Primeira vez
Entre Suor e Segredos
O apito final ainda ecoava nos ouvidos de Ana como um trovão distante. O estádio estava em polvorosa; as luzes dos refletores cortavam a névoa da noite, iluminando o gramado onde os jogadores do time de futebol comemoravam mais uma vitória esmagadora. Como capitã das líderes de torcida, Ana deveria estar no centro do campo, liderando a última rotina de celebração, mas seus olhos estavam fixos em apenas um homem: HAVY.
Ele era o herói da noite, o capitão que havia carregado o time nas costas até o último touchdown. Enquanto a multidão gritava seu nome, ele se afastou do grupo por um breve momento, cruzando o olhar com o dela. Não foi um olhar de triunfo esportivo, mas algo mais denso, carregado com a memória da noite que passaram juntos. Com um gesto sutil de cabeça, ele sinalizou para o corredor que levava aos vestiários e, antes que ela pudesse processar, ele articulou silenciosamente: "Vestiário. Agora."
Ana sentiu um frio na barriga que nenhuma acrobacia jamais lhe causara. Ela entregou seus pompons para uma das colegas, murmurando uma desculpa sobre precisar retocar a maquiagem, e deslizou por entre a multidão. O caminho até os vestiários masculinos era território proibido para a maioria, mas para a capitã da torcida, ninguém ousava questionar sua presença.
O corredor estava silencioso, em contraste absoluto com o caos do estádio lá fora. O cheiro de borracha, grama úmida e o forte aroma de spray de limpeza preenchiam o ar. Ela empurrou a porta pesada do vestiário, que rangeu levemente. O lugar estava vazio, exceto por uma figura sentada em um dos bancos de madeira ao fundo.
HAVY ainda estava com o uniforme completo, mas o capacete estava jogado no chão ao lado de suas chuteiras. Suas mãos estavam apoiadas nos joelhos, a respiração ainda pesada pelo esforço físico. Quando ouviu a porta fechar, ele levantou a cabeça. O suor escorria por suas têmporas, e a tinta preta sob seus olhos o deixava com um aspecto selvagem, quase predatório.
— Você veio — disse ele, a voz rouca ecoando nos azulejos brancos.
— Você mandou — respondeu Ana, aproximando-se lentamente. — O que foi, capitão? A vitória não foi o suficiente para o seu ego hoje?
HAVY soltou uma risada seca e se levantou. Ele parecia ainda maior naquele espaço fechado, a armadura do uniforme de futebol aumentando sua silhueta.

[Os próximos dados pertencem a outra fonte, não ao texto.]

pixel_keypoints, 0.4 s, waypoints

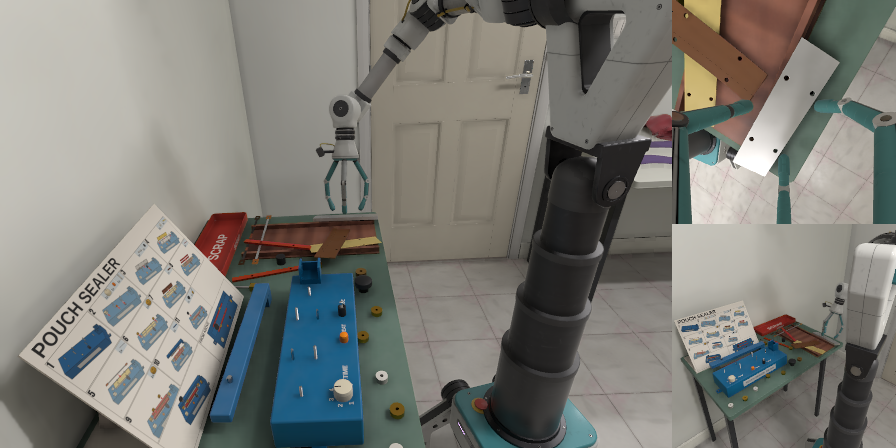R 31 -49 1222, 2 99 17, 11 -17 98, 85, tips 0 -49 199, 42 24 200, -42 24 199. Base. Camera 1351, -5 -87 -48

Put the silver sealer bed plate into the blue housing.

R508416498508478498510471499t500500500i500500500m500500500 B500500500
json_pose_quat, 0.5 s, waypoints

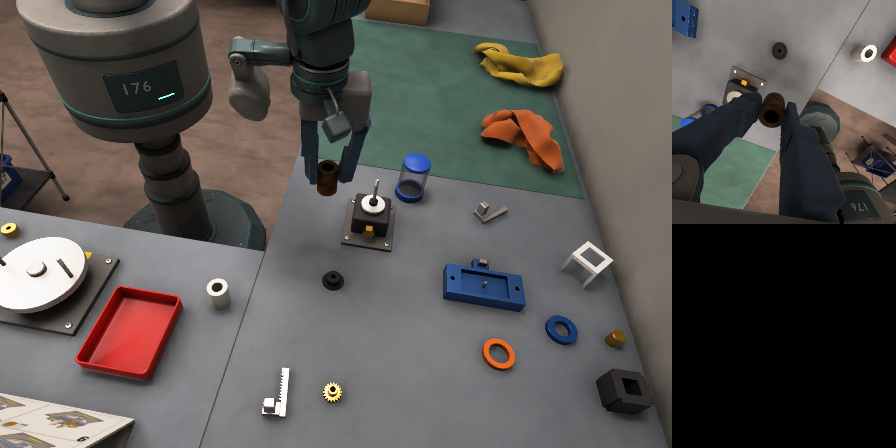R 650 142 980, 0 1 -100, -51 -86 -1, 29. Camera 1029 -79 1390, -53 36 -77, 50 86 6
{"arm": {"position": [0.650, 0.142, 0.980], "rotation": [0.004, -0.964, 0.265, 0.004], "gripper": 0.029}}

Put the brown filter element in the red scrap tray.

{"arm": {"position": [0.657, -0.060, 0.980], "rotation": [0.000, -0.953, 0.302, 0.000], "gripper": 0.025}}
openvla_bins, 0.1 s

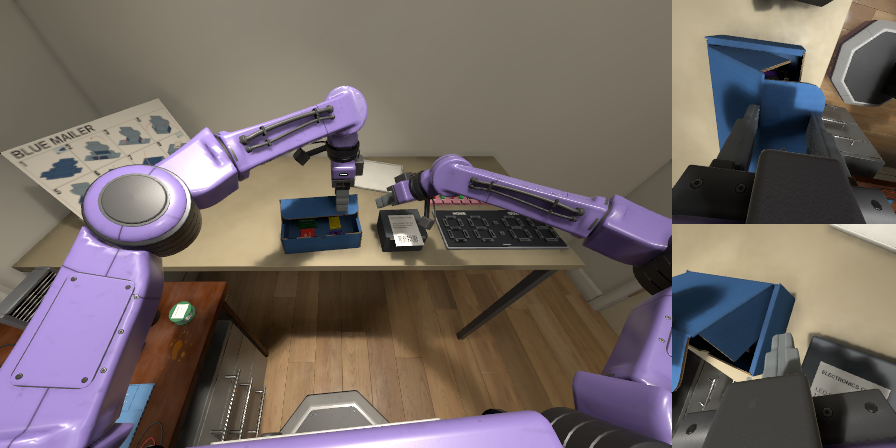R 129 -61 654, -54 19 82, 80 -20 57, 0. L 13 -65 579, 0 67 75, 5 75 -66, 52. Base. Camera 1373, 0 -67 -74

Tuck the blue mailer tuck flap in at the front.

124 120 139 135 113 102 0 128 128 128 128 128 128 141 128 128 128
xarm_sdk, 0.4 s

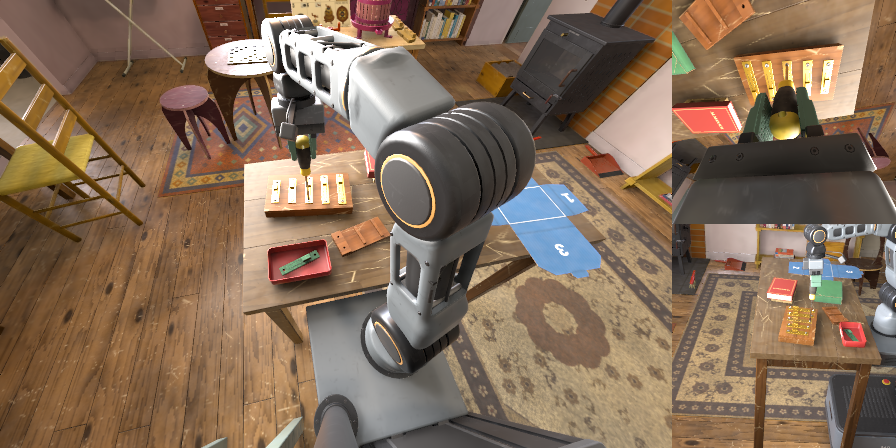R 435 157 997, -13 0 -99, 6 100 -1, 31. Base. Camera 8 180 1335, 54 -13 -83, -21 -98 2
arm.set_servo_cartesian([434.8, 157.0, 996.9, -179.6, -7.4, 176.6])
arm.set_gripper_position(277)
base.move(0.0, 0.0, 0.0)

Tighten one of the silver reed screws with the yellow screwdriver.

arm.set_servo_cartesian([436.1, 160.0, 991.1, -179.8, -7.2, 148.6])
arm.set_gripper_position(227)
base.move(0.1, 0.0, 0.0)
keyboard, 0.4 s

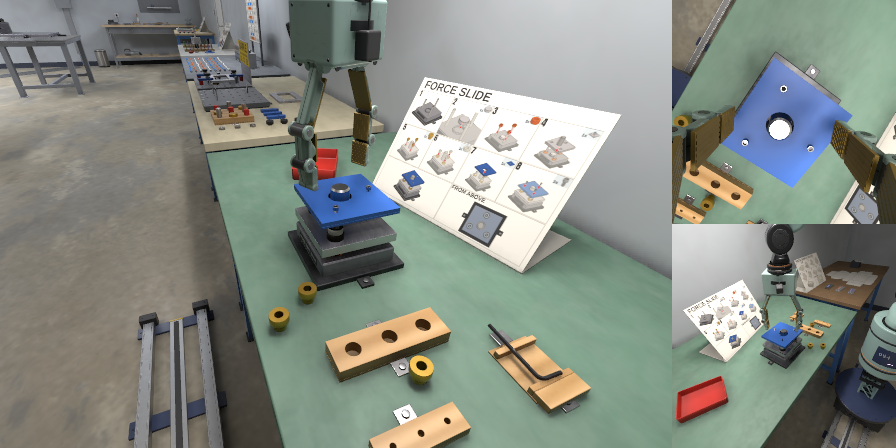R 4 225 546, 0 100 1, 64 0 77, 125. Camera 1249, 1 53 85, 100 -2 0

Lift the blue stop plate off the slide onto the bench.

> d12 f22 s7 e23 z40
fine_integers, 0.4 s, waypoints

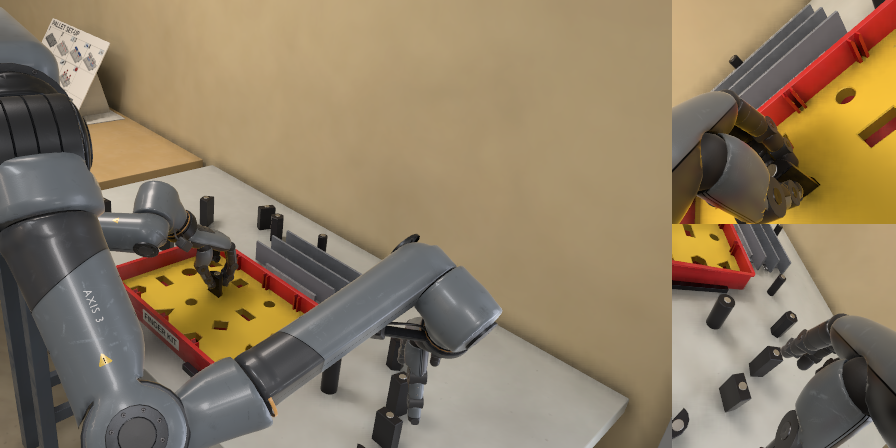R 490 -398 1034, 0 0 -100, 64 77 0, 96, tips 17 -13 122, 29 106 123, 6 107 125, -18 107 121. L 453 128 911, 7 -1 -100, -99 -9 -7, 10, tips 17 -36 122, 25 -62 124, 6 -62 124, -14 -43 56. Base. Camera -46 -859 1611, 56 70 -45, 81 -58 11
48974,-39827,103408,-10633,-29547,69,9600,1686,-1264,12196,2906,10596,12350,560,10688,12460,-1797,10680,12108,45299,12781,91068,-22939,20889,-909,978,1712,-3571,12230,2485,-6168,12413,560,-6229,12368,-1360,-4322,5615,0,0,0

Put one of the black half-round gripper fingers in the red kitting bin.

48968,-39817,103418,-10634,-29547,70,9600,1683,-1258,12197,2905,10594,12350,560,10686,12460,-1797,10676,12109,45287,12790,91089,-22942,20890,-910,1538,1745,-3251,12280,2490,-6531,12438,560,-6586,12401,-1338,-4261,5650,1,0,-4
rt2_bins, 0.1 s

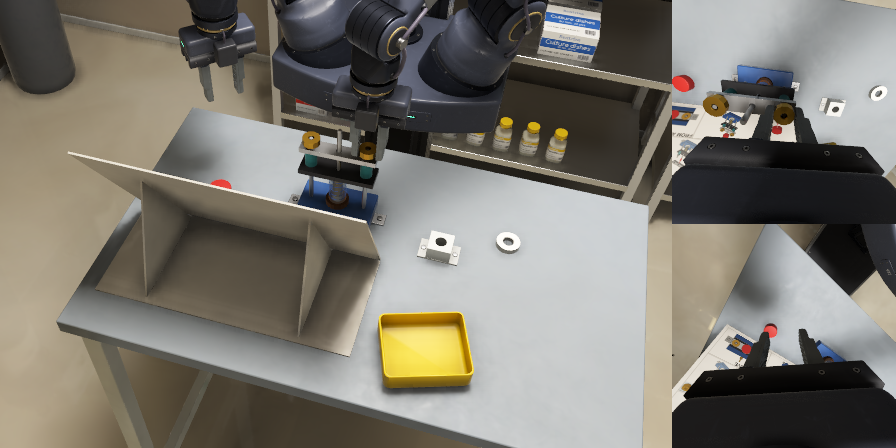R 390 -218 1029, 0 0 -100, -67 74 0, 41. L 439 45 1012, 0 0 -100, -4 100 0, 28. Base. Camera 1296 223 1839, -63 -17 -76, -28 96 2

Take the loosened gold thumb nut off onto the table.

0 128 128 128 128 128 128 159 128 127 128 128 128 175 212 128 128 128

— A vitória é apenas o que eu entrego para a escola — disse ele, dando um passo em direção a ela. — Mas eu precisava de algo para mim. Algo que me fizesse sentir que o jogo realmente acabou.
Ele parou a poucos centímetros dela. Ana podia sentir o calor emanando de seu corpo, o cheiro de esforço misturado ao perfume que ele usara antes da partida. Era uma combinação inebriante. Ela estendeu a mão e tocou a frente da camisa dele, sentindo a textura áspera do tecido e a firmeza do protetor de peito por baixo.
— Você jogou como um louco hoje — sussurrou ela, olhando para cima para encontrar os olhos dele. — Eu não conseguia tirar os olhos de você.
— Engraçado — murmurou HAVY, as mãos descendo para a cintura dela, puxando-a para mais perto — porque cada vez que eu me preparava para uma jogada, eu buscava você na lateral do campo. Ver você saltar, ouvir sua voz... era a única coisa que me mantinha focado.
Ele inclinou o rosto, encostando a testa na dela. A tensão entre os dois era quase palpável, uma corda esticada prestes a romper.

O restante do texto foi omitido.